Rencana pemblokiran platform digital populer seperti Google, WhatsApp, dan Netflix di Indonesia memunculkan sorotan atas penerapan UU ITE yang menuntut badan hukum bagi perusahaan teknologi. Dampaknya mengancam operasional perusahaan global yang belum memiliki entitas hukum di tanah air.
Dampak UU ITE: Badan Hukum Wajib, Ancaman Bagi Platform Global
Platform digital populer seperti Google, WhatsApp, dan Netflix yang beroperasi di Indonesia tengah menghadapi ancaman pemblokiran. Ancaman ini timbul akibat adanya persyaratan bagi perusahaan teknologi untuk memiliki badan hukum di Indonesia, sesuai amandemen dalam Undang-Undang Informasi dan Transaksi Elektronik (UU ITE).
Salah satu poin utama dari amandemen ini adalah Pasal 13 ayat (3), yang menegaskan bahwa penyelenggara Sertifikasi Elektronik yang beroperasi di Indonesia harus memiliki badan hukum yang diakui di Indonesia dan juga beralamat di sini.
Sebelumnya, sebagian besar perusahaan teknologi global hanya memiliki kantor cabang di Indonesia tanpa membentuk badan hukum tetap di negara ini.

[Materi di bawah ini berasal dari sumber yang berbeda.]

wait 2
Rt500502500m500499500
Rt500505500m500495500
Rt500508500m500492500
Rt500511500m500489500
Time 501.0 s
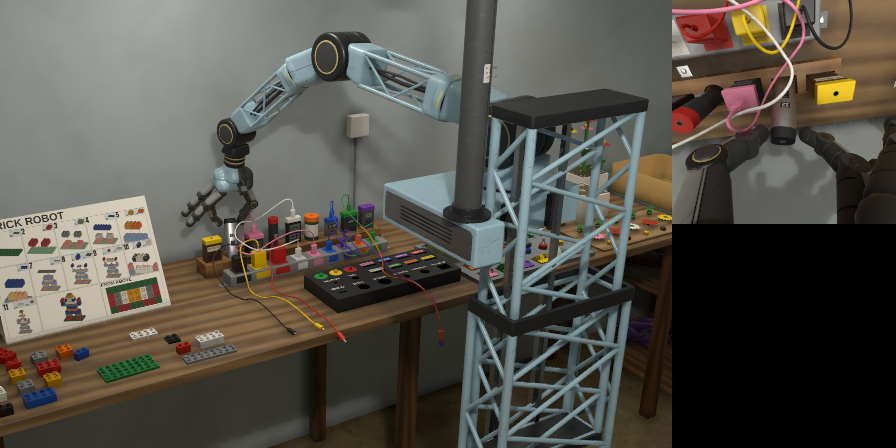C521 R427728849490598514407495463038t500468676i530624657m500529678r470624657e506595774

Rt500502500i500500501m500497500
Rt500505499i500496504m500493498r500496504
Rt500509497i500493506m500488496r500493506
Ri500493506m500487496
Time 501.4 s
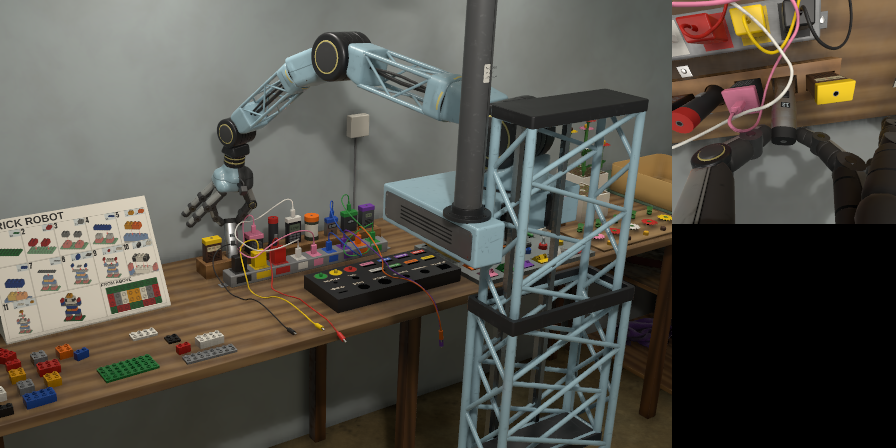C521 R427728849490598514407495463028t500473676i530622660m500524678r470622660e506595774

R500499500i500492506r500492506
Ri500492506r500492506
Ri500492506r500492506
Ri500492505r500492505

Usman Kansong, Direktur Jenderal Informasi dan Komunikasi Publik (IKP), menjelaskan kepada CNBC Indonesia bahwa ada dua peraturan yang sedang direvisi untuk mematuhi UU ITE, yaitu Peraturan Menteri Komunikasi dan Informatika Nomor 5 Tahun 2020 dan Peraturan Pemerintah Nomor 71 Tahun 2019.
Sebelumnya, peraturan tersebut meminta Penyelenggara Sistem Elektronik (PSE) untuk mendaftar. Namun, revisinya menuntut adanya badan hukum di Indonesia bagi PSE tersebut.
“Peraturan Menteri Komunikasi dan Informatika Nomor 5 Tahun 2020 sebelumnya hanya mengatur registrasi bagi Penyelenggara Sistem Elektronik (PSE). Kini, dengan adanya revisi UU ITE, peraturan ini juga harus direvisi,” kata Usman.
Implikasi Revisi UU ITE: Platform Digital Tanpa Badan Hukum dan Ancaman Sanksi
Sedangkan PP 71 Tahun 2019, mengatur sanksi yang akan diterapkan pada PSE yang melanggar peraturan. Salah satu sanksinya adalah penutupan platform digital tersebut.